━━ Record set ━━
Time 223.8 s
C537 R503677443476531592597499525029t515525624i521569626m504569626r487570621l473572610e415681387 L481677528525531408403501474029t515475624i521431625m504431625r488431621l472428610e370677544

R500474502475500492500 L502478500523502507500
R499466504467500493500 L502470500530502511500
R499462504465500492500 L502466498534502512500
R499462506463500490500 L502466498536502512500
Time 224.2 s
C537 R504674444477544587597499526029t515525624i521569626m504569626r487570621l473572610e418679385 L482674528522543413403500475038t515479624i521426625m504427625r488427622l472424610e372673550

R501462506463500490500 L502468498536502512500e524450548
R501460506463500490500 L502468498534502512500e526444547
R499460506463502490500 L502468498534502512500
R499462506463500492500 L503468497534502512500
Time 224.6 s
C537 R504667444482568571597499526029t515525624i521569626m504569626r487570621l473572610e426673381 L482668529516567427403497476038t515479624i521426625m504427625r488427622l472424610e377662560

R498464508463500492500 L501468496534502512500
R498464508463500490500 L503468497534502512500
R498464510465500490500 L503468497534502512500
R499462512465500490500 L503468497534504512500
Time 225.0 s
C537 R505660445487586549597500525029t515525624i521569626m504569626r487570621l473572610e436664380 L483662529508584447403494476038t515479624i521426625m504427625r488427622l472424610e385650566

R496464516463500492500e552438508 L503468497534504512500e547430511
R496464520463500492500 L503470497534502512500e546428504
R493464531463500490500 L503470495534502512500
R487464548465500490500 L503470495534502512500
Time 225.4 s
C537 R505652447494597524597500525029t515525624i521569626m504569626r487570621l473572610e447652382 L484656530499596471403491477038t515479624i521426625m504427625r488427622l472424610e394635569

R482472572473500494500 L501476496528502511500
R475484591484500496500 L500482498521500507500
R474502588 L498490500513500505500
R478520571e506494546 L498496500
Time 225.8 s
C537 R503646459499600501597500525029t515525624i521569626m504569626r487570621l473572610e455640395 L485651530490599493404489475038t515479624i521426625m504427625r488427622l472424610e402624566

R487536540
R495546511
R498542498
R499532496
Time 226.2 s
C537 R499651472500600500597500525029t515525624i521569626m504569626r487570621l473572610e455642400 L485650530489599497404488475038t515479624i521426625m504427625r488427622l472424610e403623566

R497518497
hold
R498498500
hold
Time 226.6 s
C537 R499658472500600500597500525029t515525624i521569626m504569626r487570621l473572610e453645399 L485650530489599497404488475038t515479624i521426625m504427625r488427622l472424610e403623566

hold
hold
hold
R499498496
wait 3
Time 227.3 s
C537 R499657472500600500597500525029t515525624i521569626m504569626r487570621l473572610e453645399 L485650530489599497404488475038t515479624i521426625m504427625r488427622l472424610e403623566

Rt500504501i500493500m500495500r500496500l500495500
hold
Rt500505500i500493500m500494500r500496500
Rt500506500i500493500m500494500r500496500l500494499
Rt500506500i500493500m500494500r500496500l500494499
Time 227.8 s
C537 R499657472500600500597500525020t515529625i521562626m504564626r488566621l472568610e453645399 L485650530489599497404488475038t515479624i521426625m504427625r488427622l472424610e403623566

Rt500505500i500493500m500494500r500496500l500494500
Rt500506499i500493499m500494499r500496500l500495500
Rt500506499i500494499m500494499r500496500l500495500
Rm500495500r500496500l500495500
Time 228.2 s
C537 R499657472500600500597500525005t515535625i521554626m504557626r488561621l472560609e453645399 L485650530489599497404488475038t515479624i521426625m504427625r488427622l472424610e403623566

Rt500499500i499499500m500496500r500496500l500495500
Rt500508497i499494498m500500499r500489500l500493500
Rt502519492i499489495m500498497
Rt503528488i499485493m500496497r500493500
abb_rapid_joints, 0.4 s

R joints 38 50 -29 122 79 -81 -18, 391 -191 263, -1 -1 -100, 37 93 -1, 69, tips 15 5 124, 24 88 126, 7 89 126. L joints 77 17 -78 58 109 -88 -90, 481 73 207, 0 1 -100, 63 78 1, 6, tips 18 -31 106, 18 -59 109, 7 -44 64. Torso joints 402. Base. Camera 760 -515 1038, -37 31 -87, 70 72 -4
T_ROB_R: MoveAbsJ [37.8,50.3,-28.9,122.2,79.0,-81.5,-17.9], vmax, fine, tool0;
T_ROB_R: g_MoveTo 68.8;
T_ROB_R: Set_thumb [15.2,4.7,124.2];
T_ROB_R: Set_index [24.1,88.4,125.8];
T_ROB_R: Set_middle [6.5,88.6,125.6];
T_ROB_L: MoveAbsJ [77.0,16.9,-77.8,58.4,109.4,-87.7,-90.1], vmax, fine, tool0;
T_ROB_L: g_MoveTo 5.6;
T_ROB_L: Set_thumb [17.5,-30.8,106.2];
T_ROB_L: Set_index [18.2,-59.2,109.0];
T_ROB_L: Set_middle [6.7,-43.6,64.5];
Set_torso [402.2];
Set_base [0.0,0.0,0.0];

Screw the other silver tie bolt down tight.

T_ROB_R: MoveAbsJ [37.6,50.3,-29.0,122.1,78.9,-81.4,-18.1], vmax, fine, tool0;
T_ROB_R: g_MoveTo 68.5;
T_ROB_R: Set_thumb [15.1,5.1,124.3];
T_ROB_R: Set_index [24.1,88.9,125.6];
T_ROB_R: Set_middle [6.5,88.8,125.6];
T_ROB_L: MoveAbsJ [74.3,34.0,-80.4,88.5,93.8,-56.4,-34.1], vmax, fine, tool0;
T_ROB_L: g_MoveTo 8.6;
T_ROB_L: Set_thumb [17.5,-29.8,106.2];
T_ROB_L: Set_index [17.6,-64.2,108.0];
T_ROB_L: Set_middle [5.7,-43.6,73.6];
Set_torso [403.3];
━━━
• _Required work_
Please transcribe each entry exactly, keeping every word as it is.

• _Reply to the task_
Time 223.8 s
C537 R503677443476531592597499525029t515525624i521569626m504569626r487570621l473572610e415681387 L481677528525531408403501474029t515475624i521431625m504431625r488431621l472428610e370677544

R500474502475500492500 L502478500523502507500
R499466504467500493500 L502470500530502511500
R499462504465500492500 L502466498534502512500
R499462506463500490500 L502466498536502512500
Time 224.2 s
C537 R504674444477544587597499526029t515525624i521569626m504569626r487570621l473572610e418679385 L482674528522543413403500475038t515479624i521426625m504427625r488427622l472424610e372673550

R501462506463500490500 L502468498536502512500e524450548
R501460506463500490500 L502468498534502512500e526444547
R499460506463502490500 L502468498534502512500
R499462506463500492500 L503468497534502512500
Time 224.6 s
C537 R504667444482568571597499526029t515525624i521569626m504569626r487570621l473572610e426673381 L482668529516567427403497476038t515479624i521426625m504427625r488427622l472424610e377662560

R498464508463500492500 L501468496534502512500
R498464508463500490500 L503468497534502512500
R498464510465500490500 L503468497534502512500
R499462512465500490500 L503468497534504512500
Time 225.0 s
C537 R505660445487586549597500525029t515525624i521569626m504569626r487570621l473572610e436664380 L483662529508584447403494476038t515479624i521426625m504427625r488427622l472424610e385650566

R496464516463500492500e552438508 L503468497534504512500e547430511
R496464520463500492500 L503470497534502512500e546428504
R493464531463500490500 L503470495534502512500
R487464548465500490500 L503470495534502512500
Time 225.4 s
C537 R505652447494597524597500525029t515525624i521569626m504569626r487570621l473572610e447652382 L484656530499596471403491477038t515479624i521426625m504427625r488427622l472424610e394635569

R482472572473500494500 L501476496528502511500
R475484591484500496500 L500482498521500507500
R474502588 L498490500513500505500
R478520571e506494546 L498496500
Time 225.8 s
C537 R503646459499600501597500525029t515525624i521569626m504569626r487570621l473572610e455640395 L485651530490599493404489475038t515479624i521426625m504427625r488427622l472424610e402624566

R487536540
R495546511
R498542498
R499532496
Time 226.2 s
C537 R499651472500600500597500525029t515525624i521569626m504569626r487570621l473572610e455642400 L485650530489599497404488475038t515479624i521426625m504427625r488427622l472424610e403623566

R497518497
hold
R498498500
hold
Time 226.6 s
C537 R499658472500600500597500525029t515525624i521569626m504569626r487570621l473572610e453645399 L485650530489599497404488475038t515479624i521426625m504427625r488427622l472424610e403623566

hold
hold
hold
R499498496
wait 3
Time 227.3 s
C537 R499657472500600500597500525029t515525624i521569626m504569626r487570621l473572610e453645399 L485650530489599497404488475038t515479624i521426625m504427625r488427622l472424610e403623566

Rt500504501i500493500m500495500r500496500l500495500
hold
Rt500505500i500493500m500494500r500496500
Rt500506500i500493500m500494500r500496500l500494499
Rt500506500i500493500m500494500r500496500l500494499
Time 227.8 s
C537 R499657472500600500597500525020t515529625i521562626m504564626r488566621l472568610e453645399 L485650530489599497404488475038t515479624i521426625m504427625r488427622l472424610e403623566

Rt500505500i500493500m500494500r500496500l500494500
Rt500506499i500493499m500494499r500496500l500495500
Rt500506499i500494499m500494499r500496500l500495500
Rm500495500r500496500l500495500
Time 228.2 s
C537 R499657472500600500597500525005t515535625i521554626m504557626r488561621l472560609e453645399 L485650530489599497404488475038t515479624i521426625m504427625r488427622l472424610e403623566

Rt500499500i499499500m500496500r500496500l500495500
Rt500508497i499494498m500500499r500489500l500493500
Rt502519492i499489495m500498497
Rt503528488i499485493m500496497r500493500
abb_rapid_joints, 0.4 s

R joints 38 50 -29 122 79 -81 -18, 391 -191 263, -1 -1 -100, 37 93 -1, 69, tips 15 5 124, 24 88 126, 7 89 126. L joints 77 17 -78 58 109 -88 -90, 481 73 207, 0 1 -100, 63 78 1, 6, tips 18 -31 106, 18 -59 109, 7 -44 64. Torso joints 402. Base. Camera 760 -515 1038, -37 31 -87, 70 72 -4
T_ROB_R: MoveAbsJ [37.8,50.3,-28.9,122.2,79.0,-81.5,-17.9], vmax, fine, tool0;
T_ROB_R: g_MoveTo 68.8;
T_ROB_R: Set_thumb [15.2,4.7,124.2];
T_ROB_R: Set_index [24.1,88.4,125.8];
T_ROB_R: Set_middle [6.5,88.6,125.6];
T_ROB_L: MoveAbsJ [77.0,16.9,-77.8,58.4,109.4,-87.7,-90.1], vmax, fine, tool0;
T_ROB_L: g_MoveTo 5.6;
T_ROB_L: Set_thumb [17.5,-30.8,106.2];
T_ROB_L: Set_index [18.2,-59.2,109.0];
T_ROB_L: Set_middle [6.7,-43.6,64.5];
Set_torso [402.2];
Set_base [0.0,0.0,0.0];

Screw the other silver tie bolt down tight.

T_ROB_R: MoveAbsJ [37.6,50.3,-29.0,122.1,78.9,-81.4,-18.1], vmax, fine, tool0;
T_ROB_R: g_MoveTo 68.5;
T_ROB_R: Set_thumb [15.1,5.1,124.3];
T_ROB_R: Set_index [24.1,88.9,125.6];
T_ROB_R: Set_middle [6.5,88.8,125.6];
T_ROB_L: MoveAbsJ [74.3,34.0,-80.4,88.5,93.8,-56.4,-34.1], vmax, fine, tool0;
T_ROB_L: g_MoveTo 8.6;
T_ROB_L: Set_thumb [17.5,-29.8,106.2];
T_ROB_L: Set_index [17.6,-64.2,108.0];
T_ROB_L: Set_middle [5.7,-43.6,73.6];
Set_torso [403.3];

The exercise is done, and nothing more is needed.